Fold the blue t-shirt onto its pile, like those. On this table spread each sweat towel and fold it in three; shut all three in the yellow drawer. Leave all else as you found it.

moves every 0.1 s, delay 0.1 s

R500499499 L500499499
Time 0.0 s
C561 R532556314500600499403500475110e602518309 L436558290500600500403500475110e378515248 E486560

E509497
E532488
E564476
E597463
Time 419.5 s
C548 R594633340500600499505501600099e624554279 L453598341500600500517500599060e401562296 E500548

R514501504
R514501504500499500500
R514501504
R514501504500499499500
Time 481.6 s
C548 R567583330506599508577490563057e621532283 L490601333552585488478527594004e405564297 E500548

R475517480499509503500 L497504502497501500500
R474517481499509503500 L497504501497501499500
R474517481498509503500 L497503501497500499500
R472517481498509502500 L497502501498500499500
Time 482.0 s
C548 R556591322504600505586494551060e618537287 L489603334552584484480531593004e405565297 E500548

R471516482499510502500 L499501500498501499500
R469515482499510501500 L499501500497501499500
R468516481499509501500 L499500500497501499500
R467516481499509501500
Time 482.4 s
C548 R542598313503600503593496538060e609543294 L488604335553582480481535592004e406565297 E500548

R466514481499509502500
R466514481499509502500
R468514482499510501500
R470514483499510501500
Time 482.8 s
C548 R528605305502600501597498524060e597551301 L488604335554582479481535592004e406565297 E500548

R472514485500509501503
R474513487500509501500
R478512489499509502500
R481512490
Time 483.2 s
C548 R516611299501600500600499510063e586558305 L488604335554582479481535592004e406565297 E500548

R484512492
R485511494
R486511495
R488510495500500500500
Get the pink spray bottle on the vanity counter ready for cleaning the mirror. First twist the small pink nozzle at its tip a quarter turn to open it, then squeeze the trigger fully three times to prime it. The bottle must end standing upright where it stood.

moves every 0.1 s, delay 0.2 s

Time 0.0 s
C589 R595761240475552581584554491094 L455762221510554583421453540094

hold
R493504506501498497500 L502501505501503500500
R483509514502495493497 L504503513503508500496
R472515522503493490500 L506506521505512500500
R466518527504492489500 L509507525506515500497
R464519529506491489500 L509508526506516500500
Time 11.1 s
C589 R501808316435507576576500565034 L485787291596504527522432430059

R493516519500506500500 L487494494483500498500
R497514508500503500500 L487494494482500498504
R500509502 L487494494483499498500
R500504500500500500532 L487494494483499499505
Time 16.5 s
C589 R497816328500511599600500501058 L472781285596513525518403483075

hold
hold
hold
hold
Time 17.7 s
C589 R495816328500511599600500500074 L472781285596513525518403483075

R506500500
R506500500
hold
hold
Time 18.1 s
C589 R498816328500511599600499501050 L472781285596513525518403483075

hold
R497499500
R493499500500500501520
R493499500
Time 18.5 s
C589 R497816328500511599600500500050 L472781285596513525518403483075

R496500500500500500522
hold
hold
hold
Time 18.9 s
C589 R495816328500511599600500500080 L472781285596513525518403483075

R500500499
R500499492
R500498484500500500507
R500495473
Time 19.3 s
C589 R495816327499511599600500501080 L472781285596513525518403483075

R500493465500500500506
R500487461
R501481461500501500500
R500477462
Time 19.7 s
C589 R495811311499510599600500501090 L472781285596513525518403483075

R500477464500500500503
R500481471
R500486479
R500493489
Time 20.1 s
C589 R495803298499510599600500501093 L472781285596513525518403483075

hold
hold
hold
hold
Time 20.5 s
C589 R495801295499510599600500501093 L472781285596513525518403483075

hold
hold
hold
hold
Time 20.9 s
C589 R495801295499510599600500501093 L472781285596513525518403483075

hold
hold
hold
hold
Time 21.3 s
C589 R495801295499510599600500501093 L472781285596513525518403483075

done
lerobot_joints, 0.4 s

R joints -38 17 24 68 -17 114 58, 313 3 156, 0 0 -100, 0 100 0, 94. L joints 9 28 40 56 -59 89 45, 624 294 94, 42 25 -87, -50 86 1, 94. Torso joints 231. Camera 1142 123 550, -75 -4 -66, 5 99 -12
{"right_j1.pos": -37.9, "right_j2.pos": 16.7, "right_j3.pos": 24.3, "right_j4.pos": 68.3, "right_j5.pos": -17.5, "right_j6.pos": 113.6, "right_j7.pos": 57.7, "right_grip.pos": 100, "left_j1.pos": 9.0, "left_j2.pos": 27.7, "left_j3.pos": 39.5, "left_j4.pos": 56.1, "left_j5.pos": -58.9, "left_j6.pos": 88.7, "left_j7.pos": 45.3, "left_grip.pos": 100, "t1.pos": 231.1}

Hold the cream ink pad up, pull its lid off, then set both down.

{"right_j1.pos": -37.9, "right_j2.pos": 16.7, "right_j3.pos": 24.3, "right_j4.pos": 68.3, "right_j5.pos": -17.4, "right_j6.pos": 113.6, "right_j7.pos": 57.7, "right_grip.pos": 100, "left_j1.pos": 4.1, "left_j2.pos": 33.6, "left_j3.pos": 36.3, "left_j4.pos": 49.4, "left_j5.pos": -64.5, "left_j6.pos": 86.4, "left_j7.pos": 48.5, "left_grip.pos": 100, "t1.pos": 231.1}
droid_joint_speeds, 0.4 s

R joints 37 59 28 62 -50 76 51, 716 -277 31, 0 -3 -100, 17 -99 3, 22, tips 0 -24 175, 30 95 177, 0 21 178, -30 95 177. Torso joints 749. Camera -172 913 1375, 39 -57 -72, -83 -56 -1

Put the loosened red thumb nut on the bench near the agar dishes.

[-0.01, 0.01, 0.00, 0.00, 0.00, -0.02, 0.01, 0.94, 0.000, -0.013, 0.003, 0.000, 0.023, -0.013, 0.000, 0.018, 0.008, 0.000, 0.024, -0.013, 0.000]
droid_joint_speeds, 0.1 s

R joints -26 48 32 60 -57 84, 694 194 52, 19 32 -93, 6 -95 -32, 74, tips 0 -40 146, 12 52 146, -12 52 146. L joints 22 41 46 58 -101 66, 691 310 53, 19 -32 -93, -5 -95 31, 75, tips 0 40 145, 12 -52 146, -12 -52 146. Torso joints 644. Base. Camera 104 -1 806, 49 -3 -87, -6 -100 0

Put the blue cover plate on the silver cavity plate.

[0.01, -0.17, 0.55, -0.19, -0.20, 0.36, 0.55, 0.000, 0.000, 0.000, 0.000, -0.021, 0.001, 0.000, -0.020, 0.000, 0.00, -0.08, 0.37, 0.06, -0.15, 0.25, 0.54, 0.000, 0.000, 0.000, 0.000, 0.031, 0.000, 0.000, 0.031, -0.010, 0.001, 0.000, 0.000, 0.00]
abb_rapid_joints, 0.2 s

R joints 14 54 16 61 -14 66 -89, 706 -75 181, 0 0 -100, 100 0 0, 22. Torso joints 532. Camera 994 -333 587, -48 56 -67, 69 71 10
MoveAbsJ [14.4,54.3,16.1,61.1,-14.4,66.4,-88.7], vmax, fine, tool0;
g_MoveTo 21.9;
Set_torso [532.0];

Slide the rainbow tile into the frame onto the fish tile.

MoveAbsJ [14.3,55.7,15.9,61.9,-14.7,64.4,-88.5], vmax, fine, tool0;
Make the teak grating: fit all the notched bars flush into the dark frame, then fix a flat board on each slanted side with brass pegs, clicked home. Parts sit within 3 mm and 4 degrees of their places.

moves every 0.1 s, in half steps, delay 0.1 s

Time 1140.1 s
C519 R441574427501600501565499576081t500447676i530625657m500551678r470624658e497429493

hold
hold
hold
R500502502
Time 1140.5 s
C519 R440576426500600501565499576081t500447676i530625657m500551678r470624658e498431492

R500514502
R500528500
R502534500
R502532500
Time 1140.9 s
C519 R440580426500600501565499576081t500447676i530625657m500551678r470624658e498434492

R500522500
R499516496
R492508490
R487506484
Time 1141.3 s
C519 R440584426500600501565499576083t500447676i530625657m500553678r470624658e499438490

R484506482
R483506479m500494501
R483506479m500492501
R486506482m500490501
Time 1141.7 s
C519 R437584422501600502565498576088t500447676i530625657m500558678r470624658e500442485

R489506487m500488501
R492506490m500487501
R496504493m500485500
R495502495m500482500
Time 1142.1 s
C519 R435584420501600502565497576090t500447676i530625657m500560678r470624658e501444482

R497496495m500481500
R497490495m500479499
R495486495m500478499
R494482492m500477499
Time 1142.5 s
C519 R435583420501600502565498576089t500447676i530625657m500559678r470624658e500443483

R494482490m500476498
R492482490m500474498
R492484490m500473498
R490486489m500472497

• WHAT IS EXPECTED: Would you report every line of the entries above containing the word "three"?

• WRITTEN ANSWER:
Fold the blue t-shirt onto its pile, like those. On this table spread each sweat towel and fold it in three; shut all three in the yellow drawer. Leave all else as you found it.
Get the pink spray bottle on the vanity counter ready for cleaning the mirror. First twist the small pink nozzle at its tip a quarter turn to open it, then squeeze the trigger fully three times to prime it. The bottle must end standing upright where it stood.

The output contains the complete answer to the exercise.